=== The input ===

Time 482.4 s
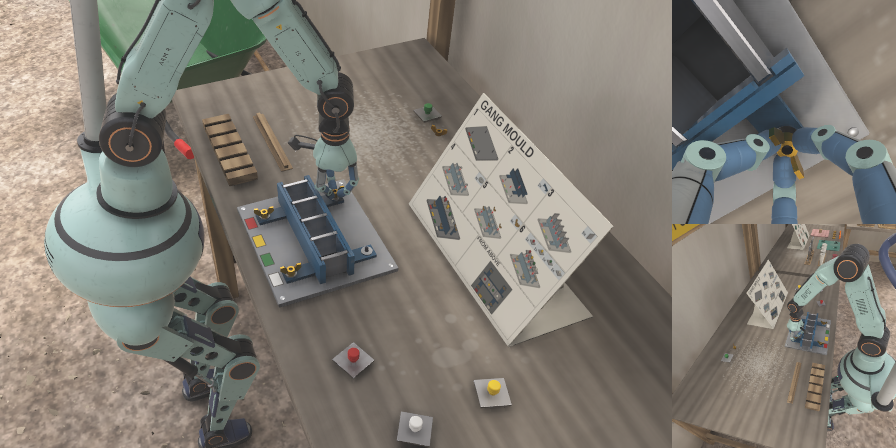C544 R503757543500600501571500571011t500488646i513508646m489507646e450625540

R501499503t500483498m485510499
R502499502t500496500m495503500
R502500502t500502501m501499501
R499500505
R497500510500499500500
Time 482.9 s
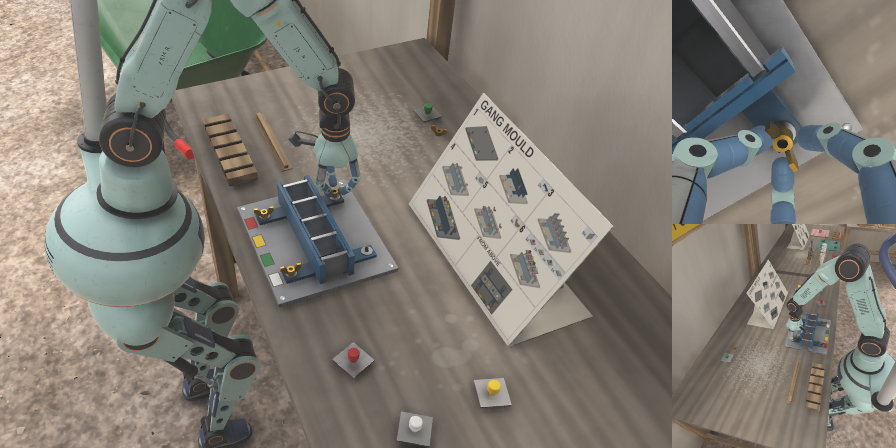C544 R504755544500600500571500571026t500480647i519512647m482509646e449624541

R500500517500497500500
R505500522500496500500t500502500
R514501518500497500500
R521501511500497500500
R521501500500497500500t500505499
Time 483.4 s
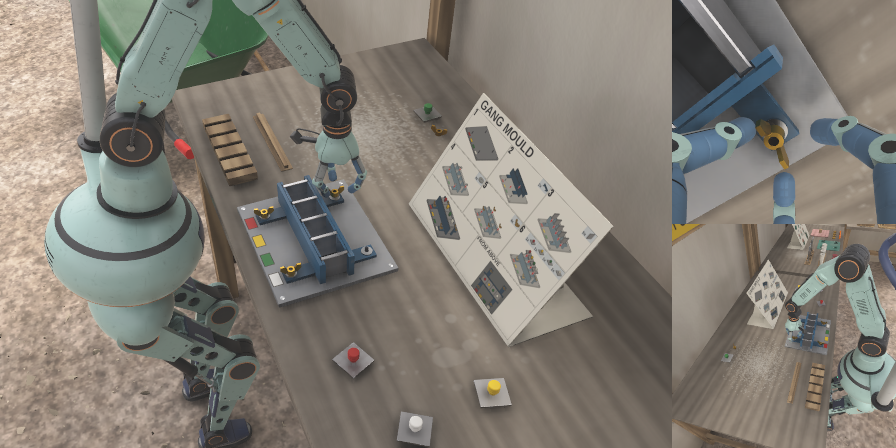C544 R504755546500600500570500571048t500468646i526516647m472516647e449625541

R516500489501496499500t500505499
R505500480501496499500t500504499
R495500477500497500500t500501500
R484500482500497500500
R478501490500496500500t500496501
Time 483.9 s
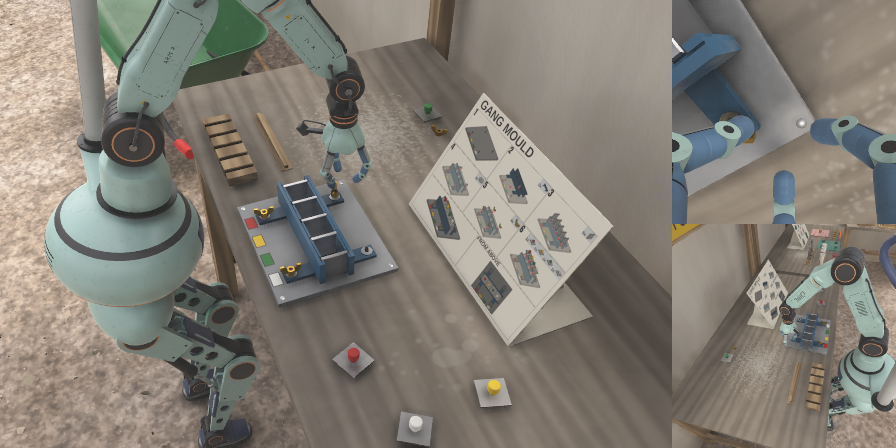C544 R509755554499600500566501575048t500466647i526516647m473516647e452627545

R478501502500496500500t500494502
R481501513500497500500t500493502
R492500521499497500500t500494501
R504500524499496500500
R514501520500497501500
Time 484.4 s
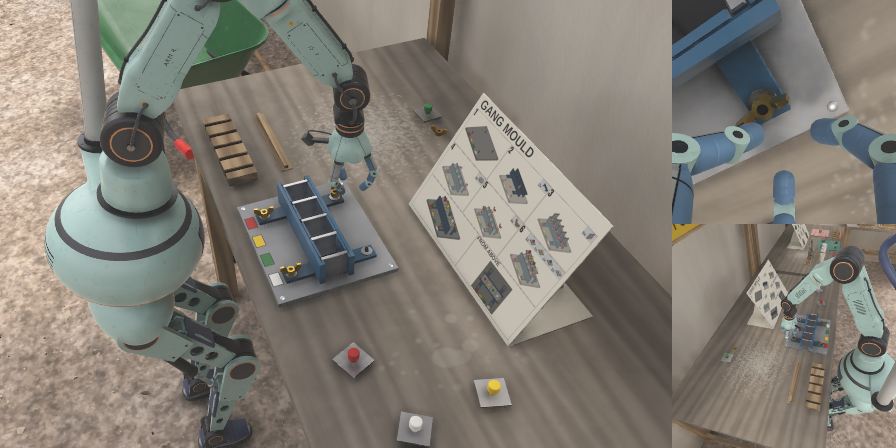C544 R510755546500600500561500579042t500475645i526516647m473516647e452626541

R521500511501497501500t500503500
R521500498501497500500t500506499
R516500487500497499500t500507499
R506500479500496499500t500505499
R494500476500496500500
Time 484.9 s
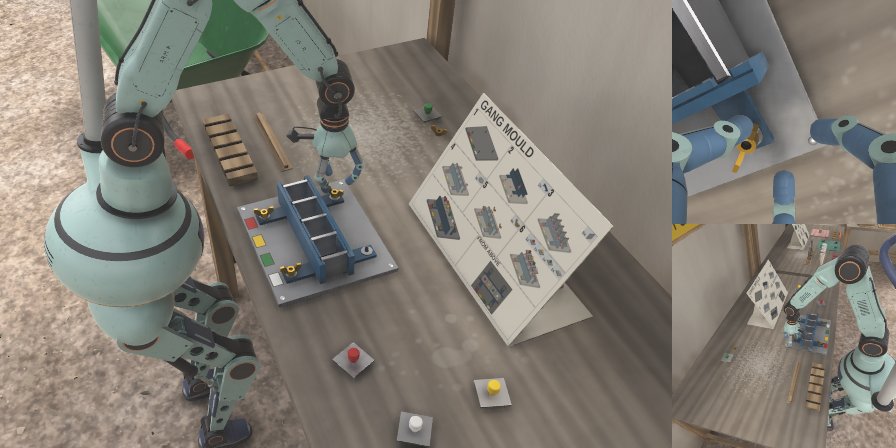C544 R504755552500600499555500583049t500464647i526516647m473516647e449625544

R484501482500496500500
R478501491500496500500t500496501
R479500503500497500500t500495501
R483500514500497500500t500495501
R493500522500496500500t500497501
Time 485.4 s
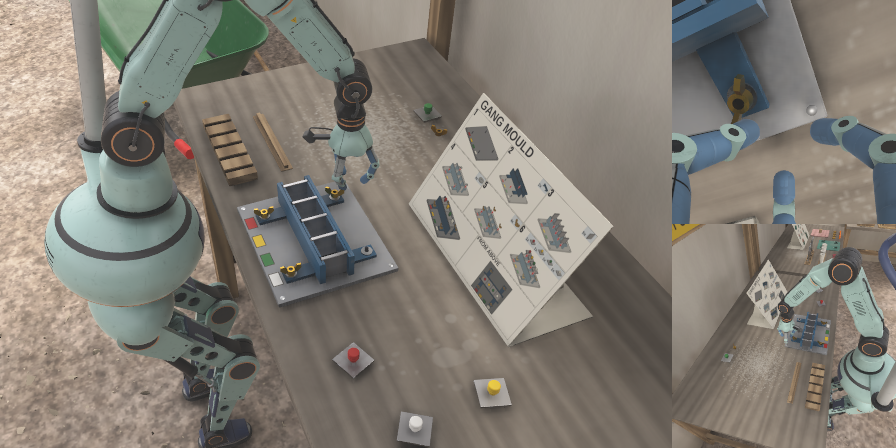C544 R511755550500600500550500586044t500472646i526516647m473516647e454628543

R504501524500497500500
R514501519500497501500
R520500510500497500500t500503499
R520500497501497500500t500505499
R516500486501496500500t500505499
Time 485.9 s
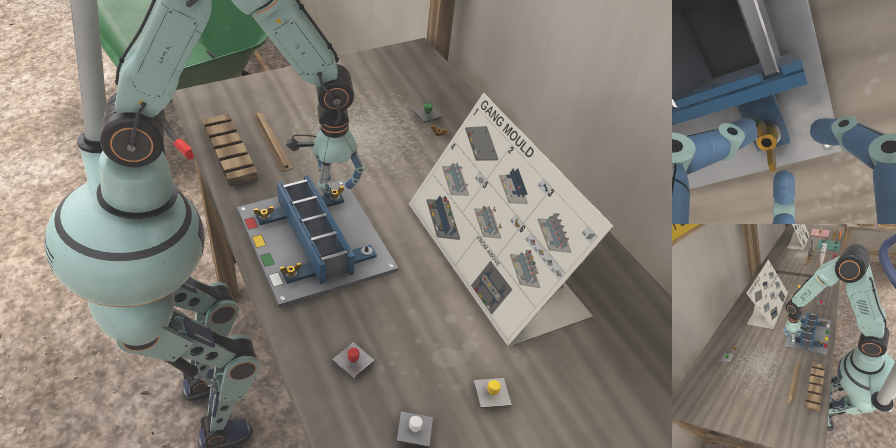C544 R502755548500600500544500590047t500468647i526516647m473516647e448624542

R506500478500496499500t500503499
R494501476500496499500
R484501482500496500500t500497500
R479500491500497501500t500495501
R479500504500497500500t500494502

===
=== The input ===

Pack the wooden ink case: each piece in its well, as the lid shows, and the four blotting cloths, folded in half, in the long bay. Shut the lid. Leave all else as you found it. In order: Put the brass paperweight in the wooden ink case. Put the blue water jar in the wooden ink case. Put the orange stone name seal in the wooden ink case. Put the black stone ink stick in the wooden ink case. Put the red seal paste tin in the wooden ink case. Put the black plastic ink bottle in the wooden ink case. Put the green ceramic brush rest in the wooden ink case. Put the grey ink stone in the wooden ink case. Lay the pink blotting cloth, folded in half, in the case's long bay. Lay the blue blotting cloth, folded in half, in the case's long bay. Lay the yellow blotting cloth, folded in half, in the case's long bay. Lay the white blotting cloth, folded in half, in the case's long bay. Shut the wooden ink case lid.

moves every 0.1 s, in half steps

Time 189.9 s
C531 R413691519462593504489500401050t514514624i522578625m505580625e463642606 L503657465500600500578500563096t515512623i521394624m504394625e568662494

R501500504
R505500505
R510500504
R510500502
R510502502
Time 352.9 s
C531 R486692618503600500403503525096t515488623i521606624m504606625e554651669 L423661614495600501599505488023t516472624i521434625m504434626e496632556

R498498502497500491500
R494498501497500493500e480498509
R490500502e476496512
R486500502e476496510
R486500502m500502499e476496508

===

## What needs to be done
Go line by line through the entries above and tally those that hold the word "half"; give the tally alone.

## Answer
2